Mar 27, 2025 - 15:36

S2S Compilers: Understanding Switch Case Statements

	This blog is sponsored and supported by Voxgig.

	Motivated and inspired by Decl. In development and soon to be open-sourced.

S2S Compilers: Understanding Switch Case Statements
- About Author
- Introduction
- Motivation
- Source Code
- Prerequisites
- Background
- GCC Options
- Headers and Macros
- Switch case VS If-else
- If-else statement
- Switch Case
- Benchmarking the two
- Out-of-Bounds Benchmark
- Turning a switch case into a jump table
- Is there a limit for the values of a switch case?
- Breaking switch case: Non-packed values
- Multiple Jump Tables
- If-else as a jump table
- Implementing Switch Case
- Jump Table with function pointers
  - Implementation
  - Benchmark Result 1
  - Benchmark Result 2
- Computed GOTO: Goto Jump Table with Labels
  - No optimization flags
  - With -O2 optimizations
  - Switch Case with -O1 optimizations
  - No Inline
  - Inlining Computed GOTO
  - Local Label Problem
  - Inlining Switch Case
  - Customizing _switch_go
  - Benchmark
  - Default Case: Can we do without it?
- Conclusion
- References

About Author

My name is Aleksandar Milenkovic. I am a senior software engineer at Voxgig and a self-driven coder, an autodidact, that creates software and improves its quality at any level.
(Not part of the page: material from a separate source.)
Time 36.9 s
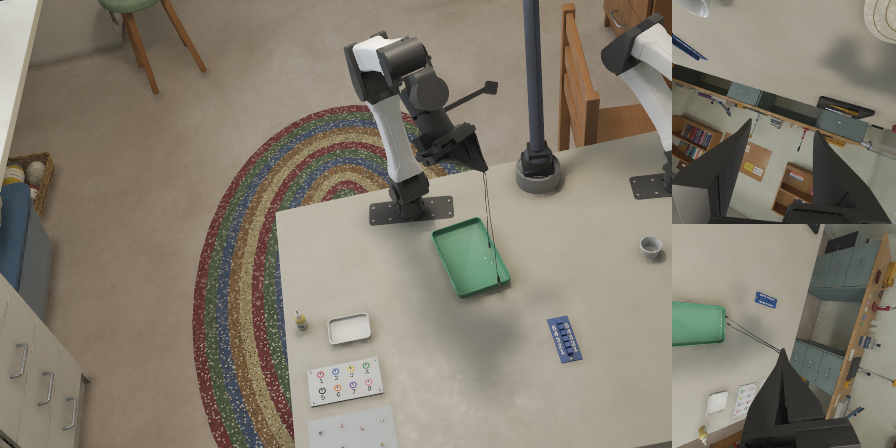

If you have any feedback or questions, feel free to reach out to me via LinkedIn.

Introduction

Source-to-source compilers transpile the source code of a program and generate it into another language (target language). The target is typically a high-level language that is supported by all platforms so that the compatibility is not a problem.

If you are turning your source code into languages such as C or C++, it is required to have great understanding and knowledge of C/C++. Since these languages also have compilers be it GNU Compiler Collection or Clang, we have to do a lot of digging and researching around their features and functionalities. There is a lot of benefit in that once the target codebase grows and developers start reusing the target source as a component rather than referring back to the source language code. For more context, also check out Wikipedia | Source-to-source compiler | Programming language implementations.

In a lot of cases, we start benchmarking a lot of the target source code generated by our S2S compiler and comparing to the plain C/C++. We start finding a lot of improvements we can make for the target source itself. The goal is the quality and performance of the target source.

As the first instalment of this series, we dive into the usage of the switch case, optimizing it, comparing it to if-else, implementing our own switch case with all of the assembly conversions and benchmarks to back it all up. We use GCC (GNU Compiler Collection) and cover some of its commands in detail.

Even if you are not interested in S2S Compilers as a C/C++ developer, this blog still comes in handy with all of the examples and information.

This blog series is named S2S (Source-to-source) Compilers as all of the code and content is motivated by building a S2S Compiler that takes in the source language and translates it into C++. By benchmarking and analyzing the target source (C++), I have realized how many improvements there are to make. More on the motivation in the following section.

Motivation

As a senior software engineer for Voxgig, we have been building SDKs in various programming languages. For our utilities, this brought about a lot of performance concerns as we port from one language to another, we would try to make the two and more implementations as close as possible side by side. That led us into the waters of language-specific implementations where we have pushed to use the most out of each language so as to make it as performant as possible for the developer using the SDK in the respective language. For example, the C++ implementation is going to have more focus on the performance since it is harder to optimize code compared to Python, Ruby, or JavaScript.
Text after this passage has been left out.